O processo era burocrático — além de um contrato completo, várias assinaturas e até uma foto segurando o documento.

“Fique tranquilo, Diretor Yao, quem trabalha nesse ramo respeita a palavra dada. Vendido, está vendido.”

“Confio, mas a formalidade é necessária, é só uma foto.”

Yang Chengang não se importou e obedeceu.

No entanto, ele não era lá grande coisa.

Em 2002, vendeu a Wang Hu algumas músicas, e sob orientação de Lu Zhongqiang, Wang Hu escolheu “Assim te Amo” e fez um contrato inicial.

Com a música em mãos, Wang Hu pediu a um arranjador para produzir, transformando o esboço em produto final, que foi gravado por outro cantor.

Ao saber disso, Yang Chengang insistiu tanto que conseguiu uma cópia, publicou na internet e fez os internautas acreditarem que ele mesmo era o intérprete.

Mais tarde, a música foi rebatizada de “O Rato Ama o Arroz” e explodiu em sucesso, levando Yang Chengang a assinar com uma gravadora.

Nesse meio tempo, ele vendeu a canção pelo menos quatro vezes, provocando disputas judiciais entre diferentes partes.
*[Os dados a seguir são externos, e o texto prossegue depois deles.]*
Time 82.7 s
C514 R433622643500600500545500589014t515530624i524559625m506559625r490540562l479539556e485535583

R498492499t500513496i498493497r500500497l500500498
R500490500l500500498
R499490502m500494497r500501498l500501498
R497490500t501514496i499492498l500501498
No fim, Wang Hu saiu vitorioso, pois fora o primeiro a assinar contrato.

Casos assim são frequentes no meio musical.

Todos sabem que “O Rato Ama o Arroz” fez fortuna com toques de celular, mas é importante esclarecer: primeiro a música fez sucesso, só depois vieram os downloads de toques, não o contrário.

Yao Yuan poderia gerir essa música ainda melhor, ampliando seu impacto.

Resolvido o contrato, ele despachou Yang Chengang, pensando consigo: “Que sujeito estranho, parece até o Wang Dazhi!”